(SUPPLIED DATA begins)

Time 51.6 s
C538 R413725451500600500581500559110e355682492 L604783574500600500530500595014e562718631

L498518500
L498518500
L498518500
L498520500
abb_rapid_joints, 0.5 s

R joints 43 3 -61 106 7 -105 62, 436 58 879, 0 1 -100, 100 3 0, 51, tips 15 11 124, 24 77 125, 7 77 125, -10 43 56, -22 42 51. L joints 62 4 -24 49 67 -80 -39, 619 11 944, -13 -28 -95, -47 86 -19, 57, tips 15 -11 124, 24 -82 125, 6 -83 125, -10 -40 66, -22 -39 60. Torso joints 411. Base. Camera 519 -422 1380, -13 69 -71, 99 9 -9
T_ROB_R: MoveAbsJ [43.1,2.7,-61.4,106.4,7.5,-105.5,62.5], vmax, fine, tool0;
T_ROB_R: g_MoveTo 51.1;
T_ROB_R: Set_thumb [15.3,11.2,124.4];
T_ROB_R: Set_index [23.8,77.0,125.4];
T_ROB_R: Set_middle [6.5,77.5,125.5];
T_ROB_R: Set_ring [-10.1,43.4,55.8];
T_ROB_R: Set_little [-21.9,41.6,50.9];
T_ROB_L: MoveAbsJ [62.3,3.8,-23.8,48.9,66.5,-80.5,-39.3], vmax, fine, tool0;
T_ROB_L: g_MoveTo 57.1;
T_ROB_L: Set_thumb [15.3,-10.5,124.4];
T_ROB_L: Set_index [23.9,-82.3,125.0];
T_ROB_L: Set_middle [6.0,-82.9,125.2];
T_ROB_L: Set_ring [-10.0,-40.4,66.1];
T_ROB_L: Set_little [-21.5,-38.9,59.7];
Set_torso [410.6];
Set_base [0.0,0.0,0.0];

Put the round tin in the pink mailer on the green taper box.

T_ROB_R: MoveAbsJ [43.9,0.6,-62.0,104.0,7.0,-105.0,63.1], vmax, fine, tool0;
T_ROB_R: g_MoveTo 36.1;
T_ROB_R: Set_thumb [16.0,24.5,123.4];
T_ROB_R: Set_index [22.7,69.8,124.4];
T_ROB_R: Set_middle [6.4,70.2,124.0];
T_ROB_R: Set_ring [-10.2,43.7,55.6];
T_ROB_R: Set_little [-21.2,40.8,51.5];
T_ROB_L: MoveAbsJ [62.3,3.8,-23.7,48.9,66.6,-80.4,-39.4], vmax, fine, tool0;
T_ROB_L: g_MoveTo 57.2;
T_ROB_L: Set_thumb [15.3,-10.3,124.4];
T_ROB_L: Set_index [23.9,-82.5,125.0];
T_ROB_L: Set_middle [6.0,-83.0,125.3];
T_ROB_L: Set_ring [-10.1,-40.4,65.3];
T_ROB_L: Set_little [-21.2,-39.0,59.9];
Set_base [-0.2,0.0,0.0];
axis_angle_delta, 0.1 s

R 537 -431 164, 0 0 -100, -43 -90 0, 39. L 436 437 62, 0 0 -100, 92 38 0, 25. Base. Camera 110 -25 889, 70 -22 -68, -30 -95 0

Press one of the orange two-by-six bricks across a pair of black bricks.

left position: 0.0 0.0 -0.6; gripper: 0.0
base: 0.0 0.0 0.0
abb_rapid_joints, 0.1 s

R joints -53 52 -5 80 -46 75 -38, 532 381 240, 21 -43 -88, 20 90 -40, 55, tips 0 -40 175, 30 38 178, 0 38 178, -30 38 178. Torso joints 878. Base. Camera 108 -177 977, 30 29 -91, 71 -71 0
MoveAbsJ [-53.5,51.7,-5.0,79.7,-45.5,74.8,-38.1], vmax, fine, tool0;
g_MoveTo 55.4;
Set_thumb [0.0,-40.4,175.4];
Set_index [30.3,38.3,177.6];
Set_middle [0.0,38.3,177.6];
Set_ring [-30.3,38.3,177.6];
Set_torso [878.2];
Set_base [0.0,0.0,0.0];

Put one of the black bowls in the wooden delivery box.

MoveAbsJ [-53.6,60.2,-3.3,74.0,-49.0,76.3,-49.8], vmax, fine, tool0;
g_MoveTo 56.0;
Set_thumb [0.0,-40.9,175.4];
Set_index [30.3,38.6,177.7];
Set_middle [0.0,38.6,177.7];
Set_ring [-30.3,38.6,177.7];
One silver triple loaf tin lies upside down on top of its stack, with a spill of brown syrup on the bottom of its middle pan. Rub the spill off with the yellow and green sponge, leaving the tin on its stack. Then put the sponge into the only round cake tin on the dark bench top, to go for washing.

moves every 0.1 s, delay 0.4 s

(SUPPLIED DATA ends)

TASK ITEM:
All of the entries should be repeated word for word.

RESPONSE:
Time 51.6 s
C538 R413725451500600500581500559110e355682492 L604783574500600500530500595014e562718631

L498518500
L498518500
L498518500
L498520500
abb_rapid_joints, 0.5 s

R joints 43 3 -61 106 7 -105 62, 436 58 879, 0 1 -100, 100 3 0, 51, tips 15 11 124, 24 77 125, 7 77 125, -10 43 56, -22 42 51. L joints 62 4 -24 49 67 -80 -39, 619 11 944, -13 -28 -95, -47 86 -19, 57, tips 15 -11 124, 24 -82 125, 6 -83 125, -10 -40 66, -22 -39 60. Torso joints 411. Base. Camera 519 -422 1380, -13 69 -71, 99 9 -9
T_ROB_R: MoveAbsJ [43.1,2.7,-61.4,106.4,7.5,-105.5,62.5], vmax, fine, tool0;
T_ROB_R: g_MoveTo 51.1;
T_ROB_R: Set_thumb [15.3,11.2,124.4];
T_ROB_R: Set_index [23.8,77.0,125.4];
T_ROB_R: Set_middle [6.5,77.5,125.5];
T_ROB_R: Set_ring [-10.1,43.4,55.8];
T_ROB_R: Set_little [-21.9,41.6,50.9];
T_ROB_L: MoveAbsJ [62.3,3.8,-23.8,48.9,66.5,-80.5,-39.3], vmax, fine, tool0;
T_ROB_L: g_MoveTo 57.1;
T_ROB_L: Set_thumb [15.3,-10.5,124.4];
T_ROB_L: Set_index [23.9,-82.3,125.0];
T_ROB_L: Set_middle [6.0,-82.9,125.2];
T_ROB_L: Set_ring [-10.0,-40.4,66.1];
T_ROB_L: Set_little [-21.5,-38.9,59.7];
Set_torso [410.6];
Set_base [0.0,0.0,0.0];

Put the round tin in the pink mailer on the green taper box.

T_ROB_R: MoveAbsJ [43.9,0.6,-62.0,104.0,7.0,-105.0,63.1], vmax, fine, tool0;
T_ROB_R: g_MoveTo 36.1;
T_ROB_R: Set_thumb [16.0,24.5,123.4];
T_ROB_R: Set_index [22.7,69.8,124.4];
T_ROB_R: Set_middle [6.4,70.2,124.0];
T_ROB_R: Set_ring [-10.2,43.7,55.6];
T_ROB_R: Set_little [-21.2,40.8,51.5];
T_ROB_L: MoveAbsJ [62.3,3.8,-23.7,48.9,66.6,-80.4,-39.4], vmax, fine, tool0;
T_ROB_L: g_MoveTo 57.2;
T_ROB_L: Set_thumb [15.3,-10.3,124.4];
T_ROB_L: Set_index [23.9,-82.5,125.0];
T_ROB_L: Set_middle [6.0,-83.0,125.3];
T_ROB_L: Set_ring [-10.1,-40.4,65.3];
T_ROB_L: Set_little [-21.2,-39.0,59.9];
Set_base [-0.2,0.0,0.0];
axis_angle_delta, 0.1 s

R 537 -431 164, 0 0 -100, -43 -90 0, 39. L 436 437 62, 0 0 -100, 92 38 0, 25. Base. Camera 110 -25 889, 70 -22 -68, -30 -95 0

Press one of the orange two-by-six bricks across a pair of black bricks.

left position: 0.0 0.0 -0.6; gripper: 0.0
base: 0.0 0.0 0.0
abb_rapid_joints, 0.1 s

R joints -53 52 -5 80 -46 75 -38, 532 381 240, 21 -43 -88, 20 90 -40, 55, tips 0 -40 175, 30 38 178, 0 38 178, -30 38 178. Torso joints 878. Base. Camera 108 -177 977, 30 29 -91, 71 -71 0
MoveAbsJ [-53.5,51.7,-5.0,79.7,-45.5,74.8,-38.1], vmax, fine, tool0;
g_MoveTo 55.4;
Set_thumb [0.0,-40.4,175.4];
Set_index [30.3,38.3,177.6];
Set_middle [0.0,38.3,177.6];
Set_ring [-30.3,38.3,177.6];
Set_torso [878.2];
Set_base [0.0,0.0,0.0];

Put one of the black bowls in the wooden delivery box.

MoveAbsJ [-53.6,60.2,-3.3,74.0,-49.0,76.3,-49.8], vmax, fine, tool0;
g_MoveTo 56.0;
Set_thumb [0.0,-40.9,175.4];
Set_index [30.3,38.6,177.7];
Set_middle [0.0,38.6,177.7];
Set_ring [-30.3,38.6,177.7];
One silver triple loaf tin lies upside down on top of its stack, with a spill of brown syrup on the bottom of its middle pan. Rub the spill off with the yellow and green sponge, leaving the tin on its stack. Then put the sponge into the only round cake tin on the dark bench top, to go for washing.

moves every 0.1 s, delay 0.4 s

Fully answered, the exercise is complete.